This study examines the extent and determinants of poverty in Somaliland using the Wealth Index as the dependent variable. Independent variables include individual factors (age, sex, education, number of household members, living children, and household head’s marital status), community-level factors (residence and region), and household-level factors (access to safe drinking water and sanitation facilities). These variables collectively provide a comprehensive framework for exploring poverty drivers.
library(haven)
EData<-read_dta("~/SLDHS.dta")
library(dplyr)
relevant <- EData %>%
select("V190", "V024", "V025", "V106", "V152", "V151", "V136", "V201", "V501", "V113", "V116")
str(relevant)
## tibble [17,686 × 11] (S3: tbl_df/tbl/data.frame)
## $ V190: dbl+lbl [1:17686] 5, 5, 5, 5, 5, 3, 3, 2, 2, 2, 2, 3, 3, 3, 3, 3, 3, 3...
## ..@ label : chr "Wealth index combined"
## ..@ format.stata: chr "%1.0f"
## ..@ labels : Named num [1:5] 1 2 3 4 5
## .. ..- attr(*, "names")= chr [1:5] "Lowest" "Second" "Middle" "Fourth" ...

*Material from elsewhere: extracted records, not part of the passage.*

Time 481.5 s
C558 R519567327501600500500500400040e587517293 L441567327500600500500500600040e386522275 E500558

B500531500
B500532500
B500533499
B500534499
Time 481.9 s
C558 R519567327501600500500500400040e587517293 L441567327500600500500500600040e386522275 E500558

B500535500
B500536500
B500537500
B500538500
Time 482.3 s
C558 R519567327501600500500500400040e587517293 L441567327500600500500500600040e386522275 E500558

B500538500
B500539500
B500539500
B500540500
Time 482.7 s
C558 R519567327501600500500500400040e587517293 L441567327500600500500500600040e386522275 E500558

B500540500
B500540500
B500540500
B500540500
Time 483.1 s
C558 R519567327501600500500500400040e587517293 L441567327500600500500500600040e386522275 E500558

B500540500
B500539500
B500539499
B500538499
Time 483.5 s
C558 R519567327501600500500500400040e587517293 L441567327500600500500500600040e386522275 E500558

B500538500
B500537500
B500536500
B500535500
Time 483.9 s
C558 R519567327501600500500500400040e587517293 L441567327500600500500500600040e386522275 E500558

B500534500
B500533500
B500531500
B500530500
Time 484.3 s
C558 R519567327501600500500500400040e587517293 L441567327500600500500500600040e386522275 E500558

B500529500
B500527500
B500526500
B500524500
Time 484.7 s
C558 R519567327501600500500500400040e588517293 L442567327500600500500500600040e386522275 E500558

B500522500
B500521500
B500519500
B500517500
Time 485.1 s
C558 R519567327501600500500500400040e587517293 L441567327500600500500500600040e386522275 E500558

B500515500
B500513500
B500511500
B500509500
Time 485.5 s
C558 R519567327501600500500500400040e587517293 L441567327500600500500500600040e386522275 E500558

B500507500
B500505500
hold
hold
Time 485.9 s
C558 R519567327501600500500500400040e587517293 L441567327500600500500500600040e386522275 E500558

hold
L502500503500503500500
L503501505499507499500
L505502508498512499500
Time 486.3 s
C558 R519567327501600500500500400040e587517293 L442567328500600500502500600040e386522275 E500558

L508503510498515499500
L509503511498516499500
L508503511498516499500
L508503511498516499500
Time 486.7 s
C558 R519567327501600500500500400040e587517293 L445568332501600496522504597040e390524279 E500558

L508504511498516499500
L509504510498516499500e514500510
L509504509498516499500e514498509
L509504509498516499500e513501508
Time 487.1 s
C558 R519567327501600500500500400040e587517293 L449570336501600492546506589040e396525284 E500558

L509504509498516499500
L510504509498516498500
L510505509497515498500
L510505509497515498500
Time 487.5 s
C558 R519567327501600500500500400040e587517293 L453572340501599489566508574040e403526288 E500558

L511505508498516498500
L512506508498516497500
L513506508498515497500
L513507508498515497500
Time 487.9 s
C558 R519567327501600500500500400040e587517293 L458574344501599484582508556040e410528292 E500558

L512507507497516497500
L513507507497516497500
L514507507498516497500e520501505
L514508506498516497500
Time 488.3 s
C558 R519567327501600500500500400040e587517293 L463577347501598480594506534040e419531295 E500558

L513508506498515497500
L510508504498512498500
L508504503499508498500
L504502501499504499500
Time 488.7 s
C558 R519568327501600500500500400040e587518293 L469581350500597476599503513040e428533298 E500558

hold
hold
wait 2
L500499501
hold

## $ V024: dbl+lbl [1:17686] 11, 11, 11, 11, 11, 11, 11, 11, 11, 11, 11, 11, 11, ...
## ..@ label : chr "Region"
## ..@ format.stata: chr "%2.0f"
## ..@ labels : Named num [1:6] 11 12 13 14 15 16
## .. ..- attr(*, "names")= chr [1:6] "Awdal" " Marodijeh" "Sahil" "Togdheer" ...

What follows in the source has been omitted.